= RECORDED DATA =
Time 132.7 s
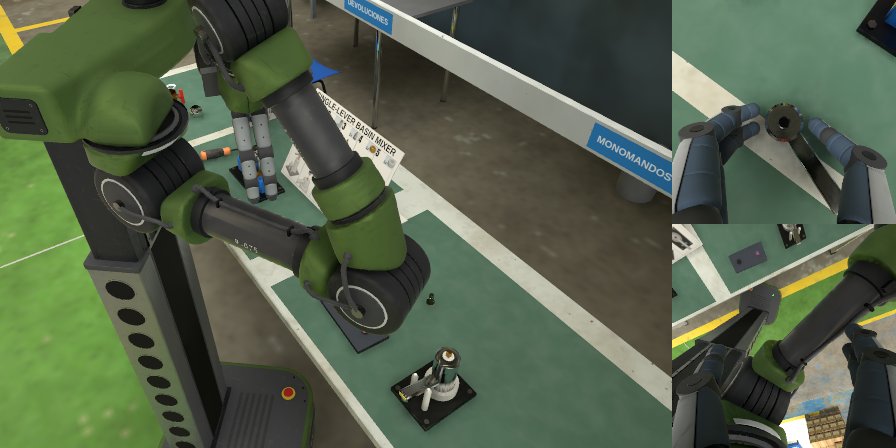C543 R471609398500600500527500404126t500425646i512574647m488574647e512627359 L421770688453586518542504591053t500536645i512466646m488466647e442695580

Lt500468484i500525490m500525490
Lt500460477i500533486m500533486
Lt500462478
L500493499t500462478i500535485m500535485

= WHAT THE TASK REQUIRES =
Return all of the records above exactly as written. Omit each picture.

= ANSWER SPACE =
Time 132.7 s
C543 R471609398500600500527500404126t500425646i512574647m488574647e512627359 L421770688453586518542504591053t500536645i512466646m488466647e442695580

Lt500468484i500525490m500525490
Lt500460477i500533486m500533486
Lt500462478
L500493499t500462478i500535485m500535485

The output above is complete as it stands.